Le regard sur un passé familial montre, depuis le présent, comment la littérature a remplacé la foi, « je me suis mis à croire, de manière naïve, intense et absolue, en la littérature », comment une conscience s’éveille au monde, à travers la musique et les mots, finit par s’ouvrir à une altérité, entend « parler pour la première fois des victimes de la dictature, des arrestations, des disparus, des meurtres, des tortures ». Ce texte est le creuset des onze qui le constituent, de la galerie de personnages et des histoires qui le traversent, « depuis ce lieu si stable et par conséquent suspect qu’on appelle le présent ».
Les lecteurs d’Alejandro Zambra se souviendront de la mise en garde en forme en ouverture de son roman La Vie privée des arbres (Rivages, 2009), « je n’ai pas de souvenirs d’enfance », citation de Perec, de nouveau présent dans Mes Documents, dans une liste de « Je me souviens » (« Instituto Nacional »). Dans « Pour mémoire », « il prend note de son rêve, mais il le falsifie, l’arrondit, il le fait toujours : il ne peut s’empêcher d’embellir ses rêves au moment de les transcrire, il les assortit de fausses scènes, de phrases plus vraisemblables ou totalement inventées, qui suggèrent des issues, des conclusions, des tours surprenants ». Surprendre et dérouter, maîtres mots de ce laboratoire d’un « je » creuset d’une altérité.
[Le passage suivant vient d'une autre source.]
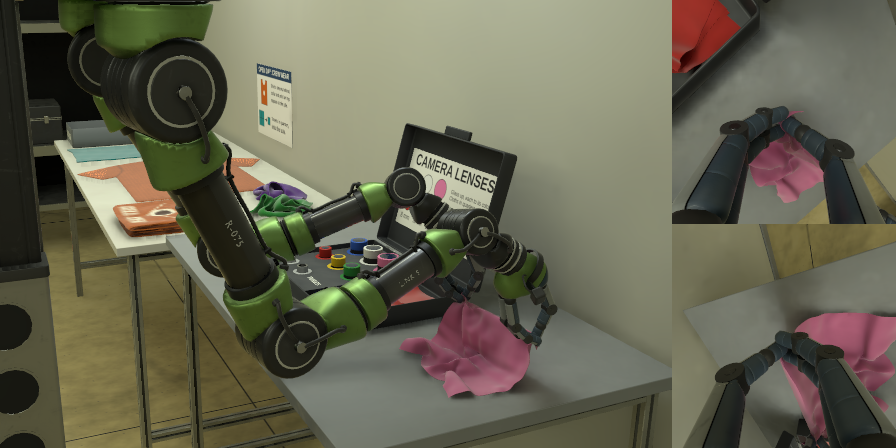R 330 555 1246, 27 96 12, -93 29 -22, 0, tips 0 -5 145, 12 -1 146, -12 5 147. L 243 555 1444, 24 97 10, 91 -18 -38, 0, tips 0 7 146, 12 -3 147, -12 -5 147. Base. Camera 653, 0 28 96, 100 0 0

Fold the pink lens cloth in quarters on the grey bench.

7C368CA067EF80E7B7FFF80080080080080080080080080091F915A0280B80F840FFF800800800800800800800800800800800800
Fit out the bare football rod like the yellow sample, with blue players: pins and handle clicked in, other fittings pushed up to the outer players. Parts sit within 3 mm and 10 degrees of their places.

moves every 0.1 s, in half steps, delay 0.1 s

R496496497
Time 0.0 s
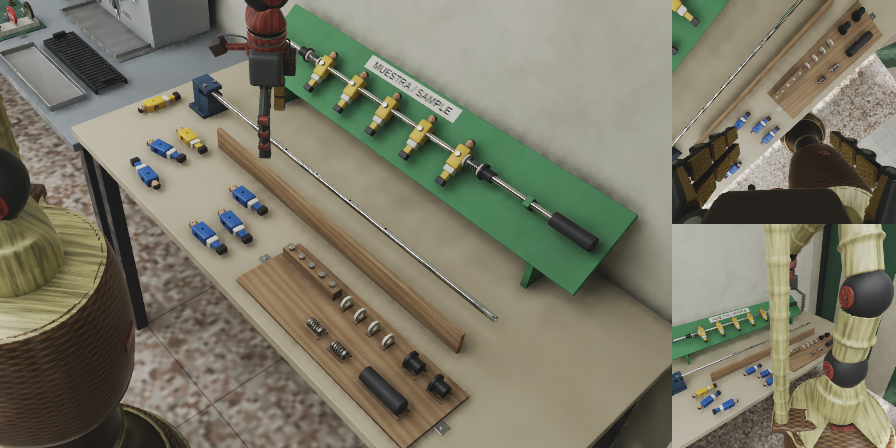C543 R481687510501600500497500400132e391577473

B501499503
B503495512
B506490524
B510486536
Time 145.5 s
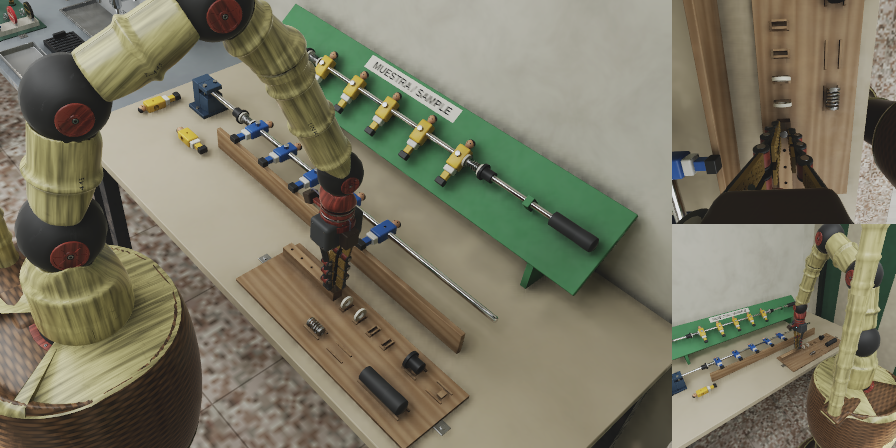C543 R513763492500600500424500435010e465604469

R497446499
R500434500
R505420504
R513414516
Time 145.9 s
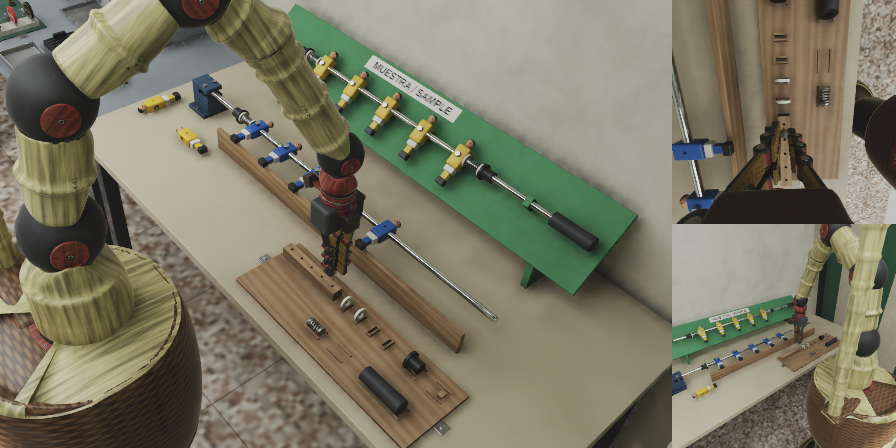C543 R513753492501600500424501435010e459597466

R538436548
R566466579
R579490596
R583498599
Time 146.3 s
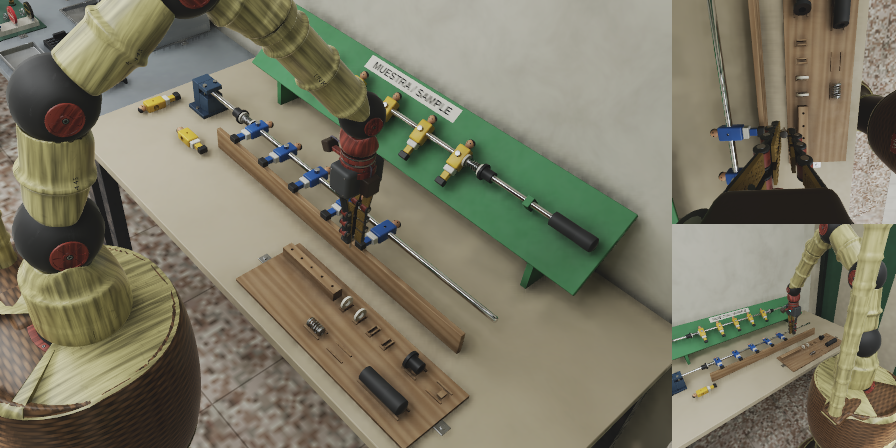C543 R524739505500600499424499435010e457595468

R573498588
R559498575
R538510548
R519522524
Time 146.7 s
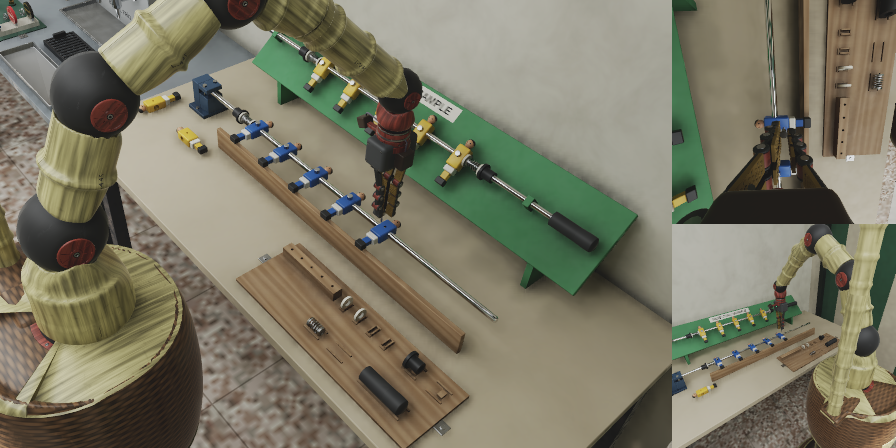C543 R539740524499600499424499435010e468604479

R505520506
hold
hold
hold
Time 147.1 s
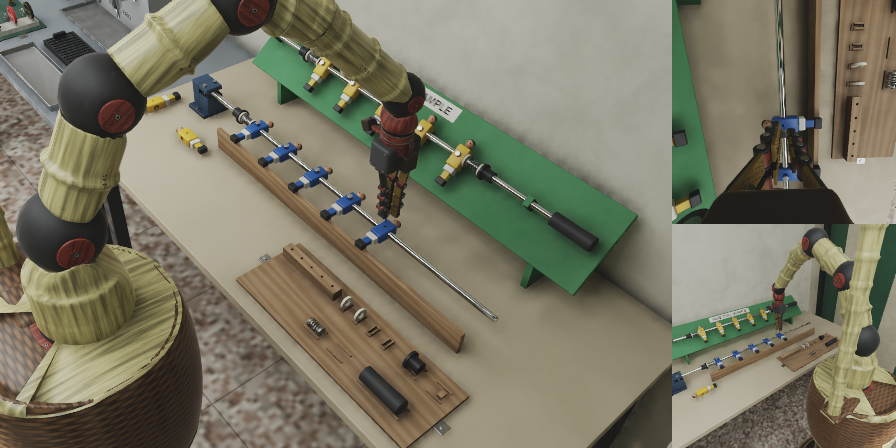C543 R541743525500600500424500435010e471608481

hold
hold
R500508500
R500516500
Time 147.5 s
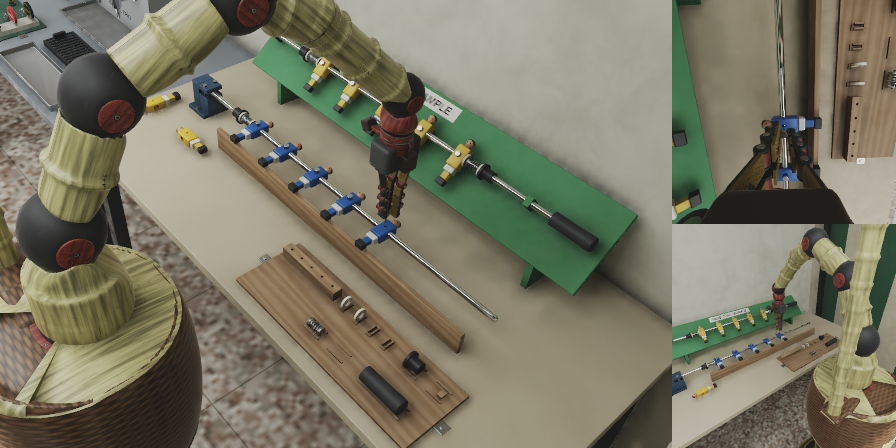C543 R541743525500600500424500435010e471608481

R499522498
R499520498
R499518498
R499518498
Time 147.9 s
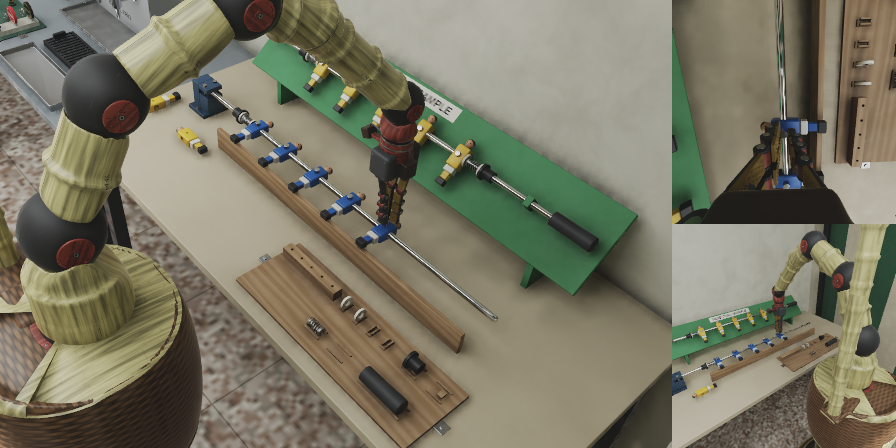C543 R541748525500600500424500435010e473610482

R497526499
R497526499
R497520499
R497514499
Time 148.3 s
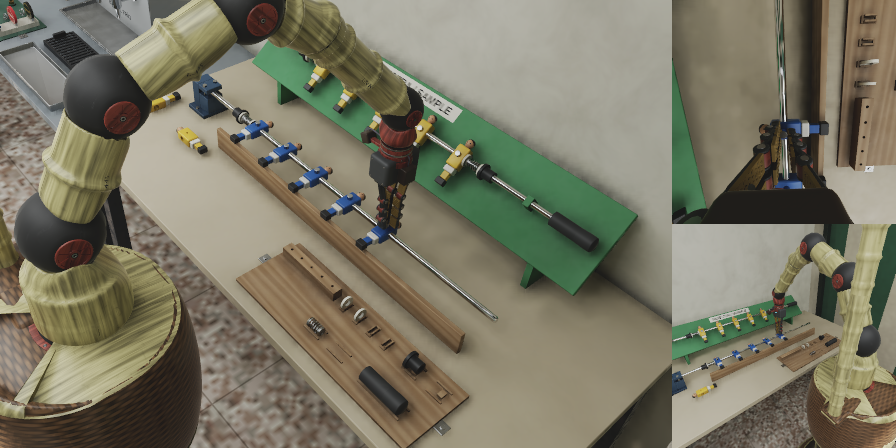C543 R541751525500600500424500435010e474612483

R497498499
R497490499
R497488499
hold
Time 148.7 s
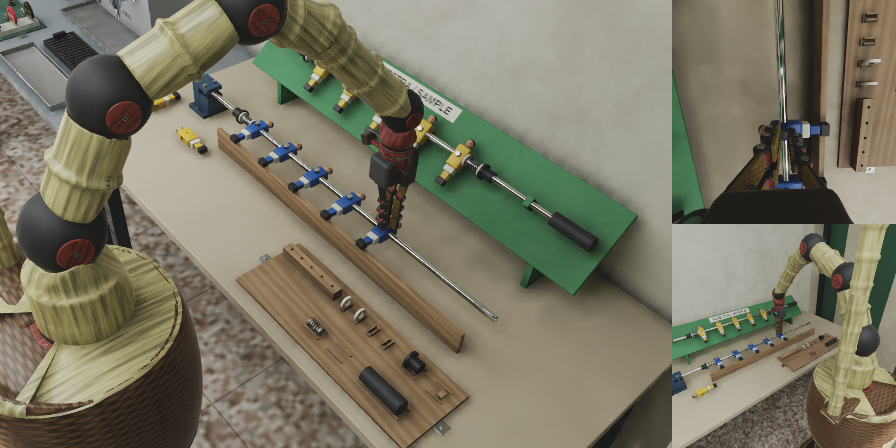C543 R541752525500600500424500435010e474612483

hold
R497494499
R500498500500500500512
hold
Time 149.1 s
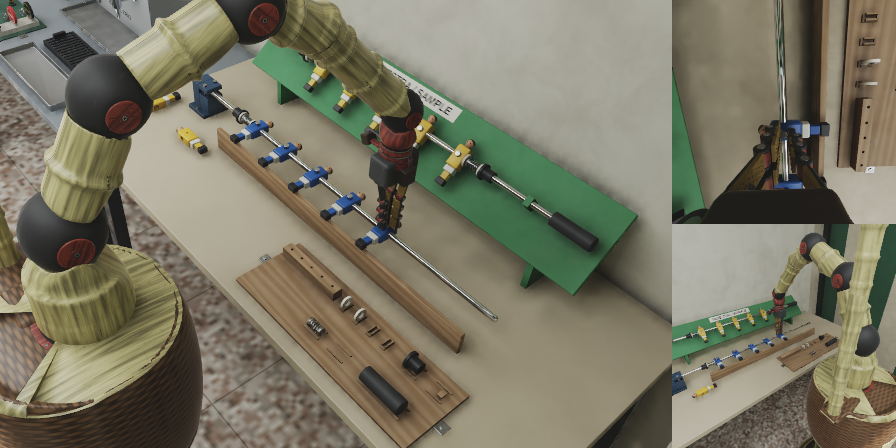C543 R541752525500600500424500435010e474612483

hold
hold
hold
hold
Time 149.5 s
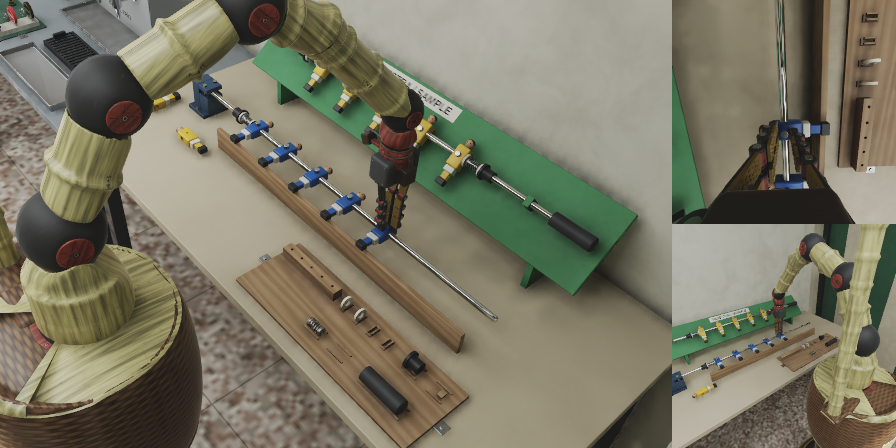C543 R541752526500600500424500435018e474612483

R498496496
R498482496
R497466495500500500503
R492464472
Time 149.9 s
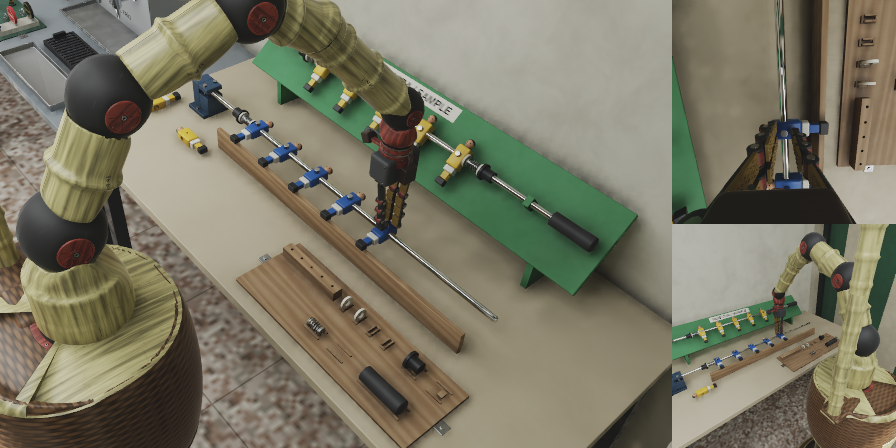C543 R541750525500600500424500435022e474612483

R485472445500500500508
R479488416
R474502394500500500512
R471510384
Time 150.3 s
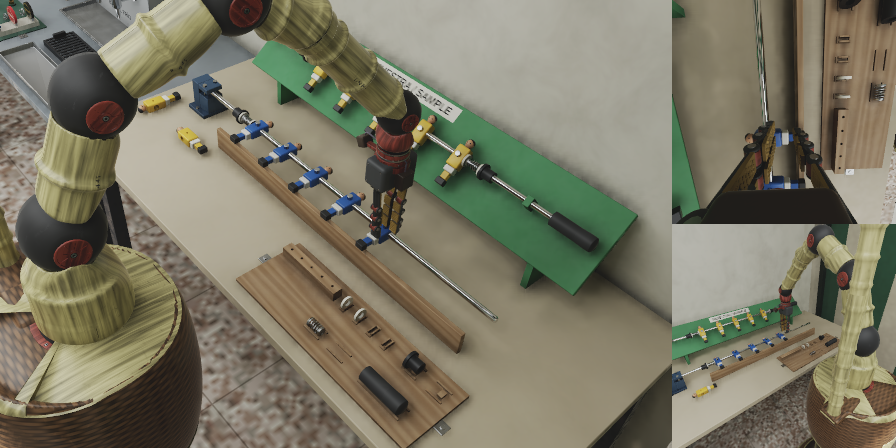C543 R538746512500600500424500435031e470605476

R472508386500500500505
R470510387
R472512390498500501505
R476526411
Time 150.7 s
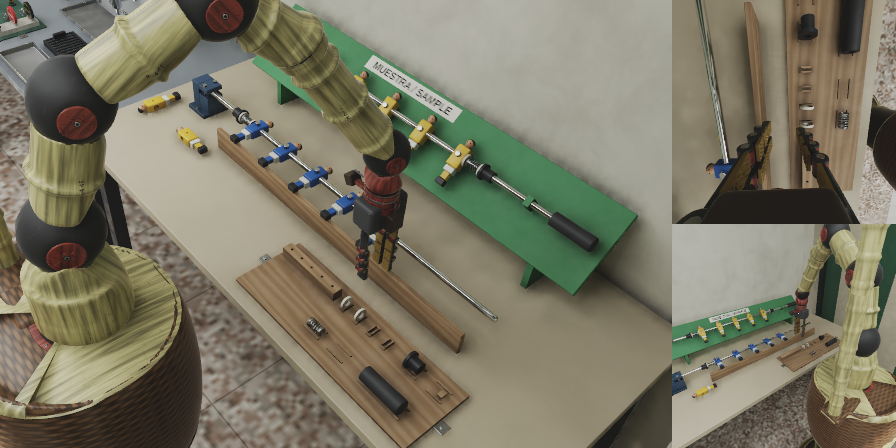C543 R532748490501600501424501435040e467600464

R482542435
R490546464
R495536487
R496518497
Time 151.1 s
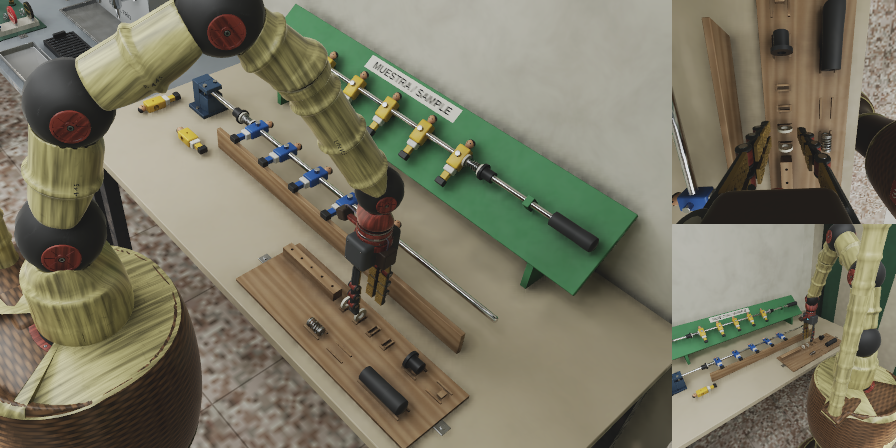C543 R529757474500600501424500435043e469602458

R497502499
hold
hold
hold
Dans une alternance passé / présent, le « je » se fait « il », la vie fiction, tout bascule sans cesse, tout se dit dans un tissage, des zones de turbulences et de conflits, de failles que les récits explorent sans jamais totalement les combler. « Vrai ou faux » — titre du quatrième récit — sonne le rappel. Si Mes documents dit une subjectivité faite d’obsessions (le passé, les cigarettes, l’ordinateur, le sexe), c’est une subjectivité en tant que lieu de naissance et de déploiement de la fiction, de l’écriture, sujet plein de ce livre, un peu comme Daniel « aimait à lancer, à la volée, des mensonges, pour s’obliger à les transformer en réalité ». Ou, comme l’écrit l’un des « je » du livre : « en fin de compte, je parlais du langage et, si une chose avait été constante dans ma vie, c’était l’amour de quelques histoires, de quelques phrases, de quelques mots ».
Alejandro Zambra, Mes Documents, traduit de l’espagnol (Chili) par Denise Laroutis, Rivages, 237 p., 21 €
Notons la sortie en poche, chez Rivages et dans une traduction de Denise Laroutis toujours, de Bonsaï, le premier roman d’Alejandro Zambra.
Né en juillet 1975 à Santiago du Chili, Alejandro Zambra est professeur de littérature et critique littéraire, poète et romancier. Sont traduits en français Bonsaï, La Vie privée des arbres, Mes Documents (tous chez Rivages) et Personnages secondaires (éd. de l’Olivier, 2012).